Paseaba un día por una montaña ateniense y le pareció ver un canto de metal sobresaliendo de la tierra. Con cuidado, sabedor de que en ocasiones se encontraban objetos valiosos de antiguas civilizaciones, escarbó con sus dedos y desenterró lo que a todas luces era una moneda. Con el filo de su uña le quitó la tierra incrustada y con su cantimplora le echó agua para limpiarla, de modo que ante su vista quedó la moneda, algo desgastada por el paso del tiempo.

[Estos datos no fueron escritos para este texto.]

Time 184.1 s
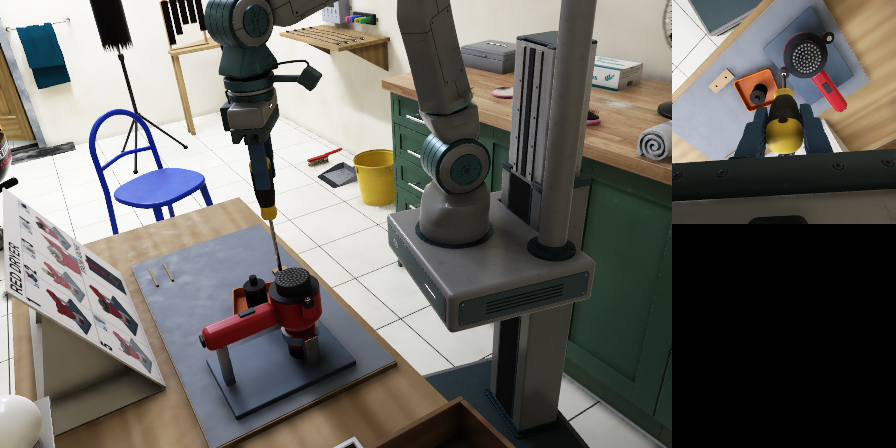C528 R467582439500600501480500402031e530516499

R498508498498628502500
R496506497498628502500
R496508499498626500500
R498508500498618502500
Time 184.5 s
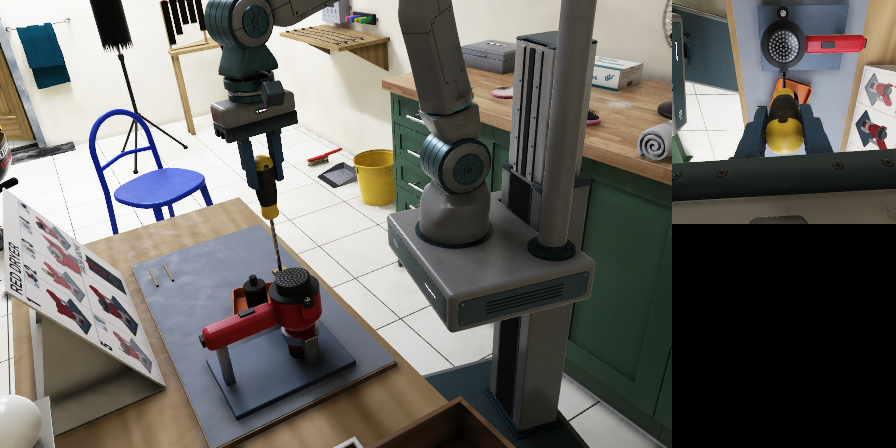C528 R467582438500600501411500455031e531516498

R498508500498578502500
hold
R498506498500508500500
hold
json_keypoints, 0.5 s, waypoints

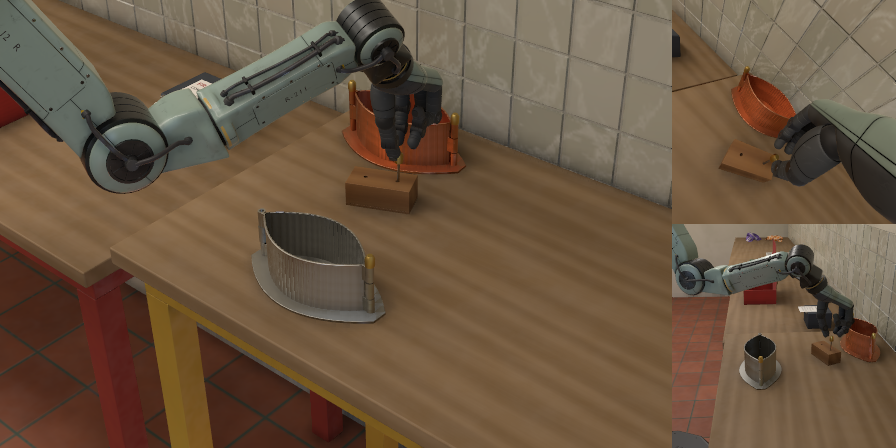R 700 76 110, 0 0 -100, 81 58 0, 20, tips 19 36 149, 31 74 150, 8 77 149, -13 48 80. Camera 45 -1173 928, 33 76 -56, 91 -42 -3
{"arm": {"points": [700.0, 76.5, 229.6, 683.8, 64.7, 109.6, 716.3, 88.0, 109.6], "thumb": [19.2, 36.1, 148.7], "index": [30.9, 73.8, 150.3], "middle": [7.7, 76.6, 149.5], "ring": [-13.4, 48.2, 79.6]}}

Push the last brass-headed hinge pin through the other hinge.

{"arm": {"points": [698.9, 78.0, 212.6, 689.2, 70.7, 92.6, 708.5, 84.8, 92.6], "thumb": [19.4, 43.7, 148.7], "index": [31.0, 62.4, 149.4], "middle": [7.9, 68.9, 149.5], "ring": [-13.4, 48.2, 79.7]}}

Sin duda era griega: allí se veía, en la cara que tenía a la vista, donde estaba esculpida en relieve la lechuza. Un tetradracma. Si un dracma eran seis óbolos, pensó, ¿un tetradracam serían veinticuatro óbolos? ¿Los tetradracmas eran de oro o de plata? Serían de plata, porque esto no es oro. Al darle la vuelta a la moneda casi le da un infarto, porque allí no estaba la cara de Atenea, sino una inscripción en la que podía leerse, en griego antiguo: “Siglo III antes de Dios”. En un instante se le agolparon los síntomas físicos: aceleración del pulso, sudores fríos, taquitardia. Por unos segundos se le nubló la vista. Se restregó los ojos y volvió a leer: “Siglo III antes de Dios”.

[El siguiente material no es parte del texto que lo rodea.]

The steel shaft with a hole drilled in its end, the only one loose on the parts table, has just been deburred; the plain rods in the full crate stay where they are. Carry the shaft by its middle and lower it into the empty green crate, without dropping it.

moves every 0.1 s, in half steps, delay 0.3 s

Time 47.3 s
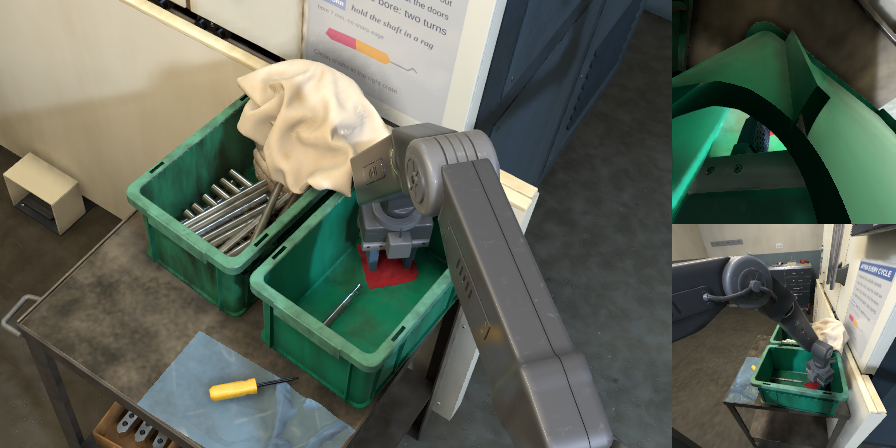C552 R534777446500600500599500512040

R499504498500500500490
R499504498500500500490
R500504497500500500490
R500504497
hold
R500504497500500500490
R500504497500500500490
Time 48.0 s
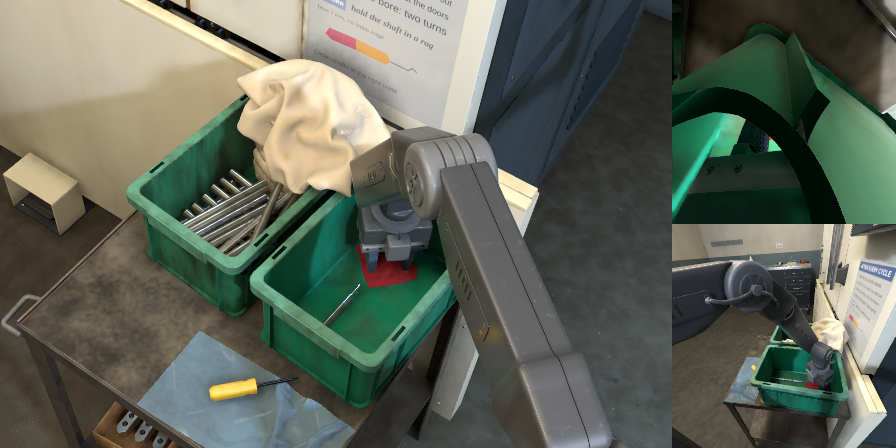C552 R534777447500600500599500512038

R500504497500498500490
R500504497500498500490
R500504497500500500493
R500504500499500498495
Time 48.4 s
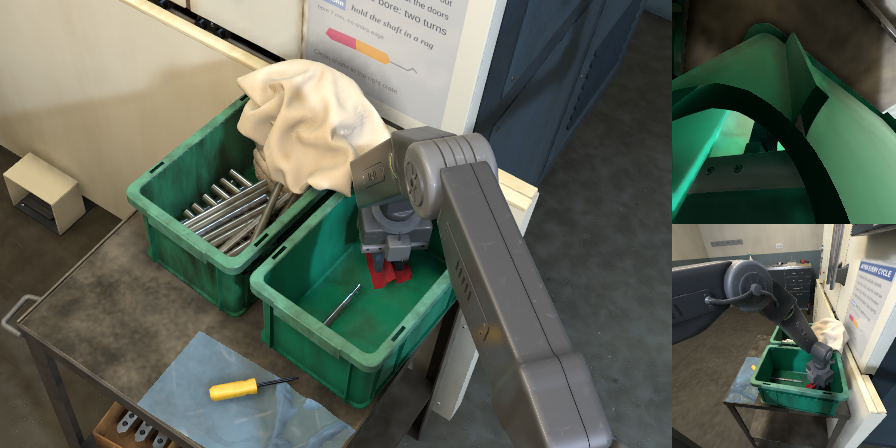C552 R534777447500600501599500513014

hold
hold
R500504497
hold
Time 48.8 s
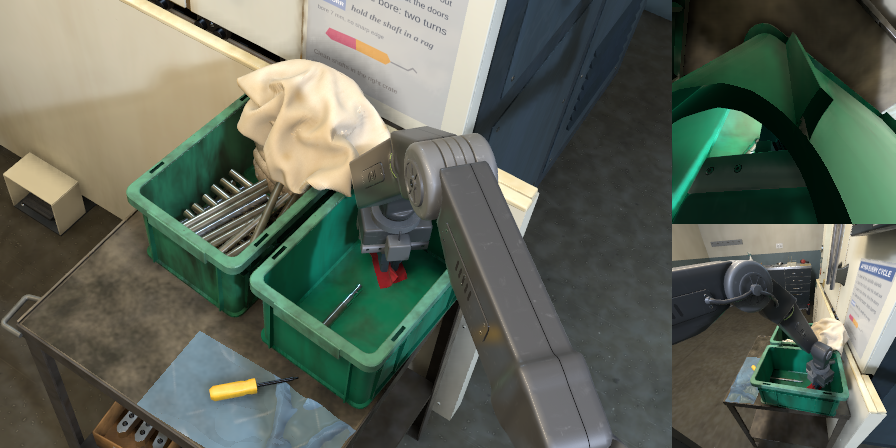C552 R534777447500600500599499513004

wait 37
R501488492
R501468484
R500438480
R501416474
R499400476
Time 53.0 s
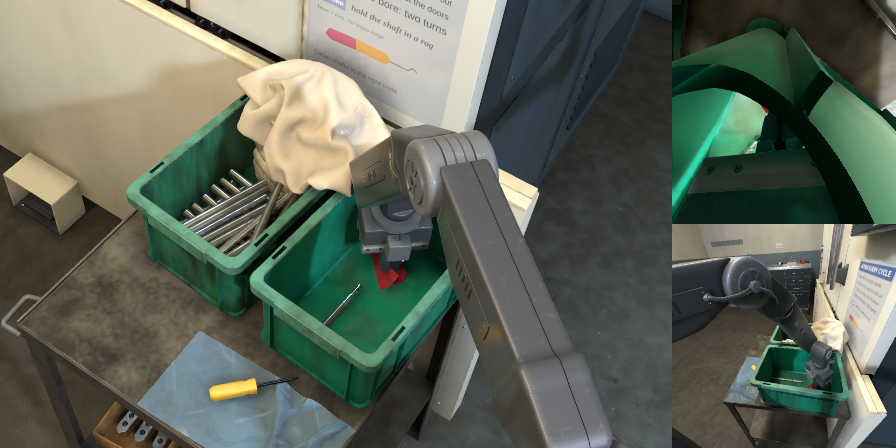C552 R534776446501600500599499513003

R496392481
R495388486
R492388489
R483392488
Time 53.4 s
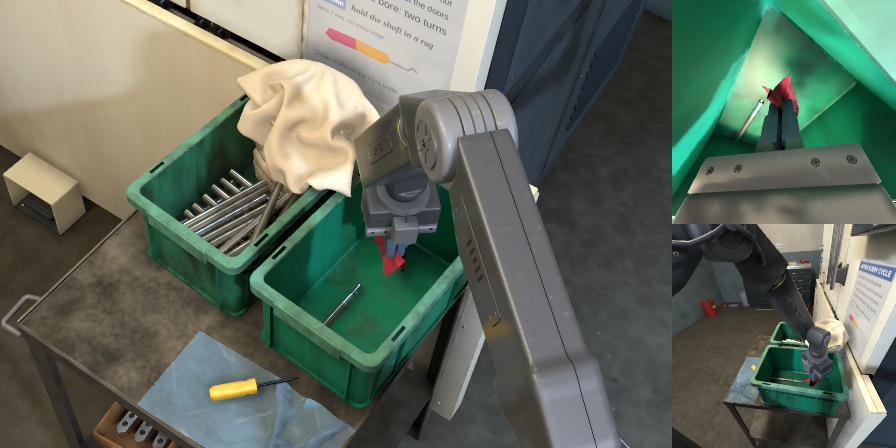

En un primer momento se sintió confuso, casi abatido, porque tal inscripción tiraba por tierra su completa certeza en la inexistencia de cualquier deidad más allá del puro concepto y de la mera idea, porque no ponía “antes de Cristo”, sino “antes de Dios”, pero en seguida, tras fruncir el ceño, respiró aliviado, porque el hecho de que la moneda fuera del siglo III antes de Dios quería decir que el tal Dios no era eterno, que había habido muchas cosas antes que él y, por tanto, no podía ser un dios en condiciones, un dios que se sustentase y no se derrumbase ante el poder de la razón, de modo que Dios seguía sin existir.
Poco después, mientras vendía la moneda a un anticuario por un precio desorbitado, pensó otras cosas y se divirtió mucho imaginando al artesano acuñador que tuvo la ocurrencia de gastar semejante broma.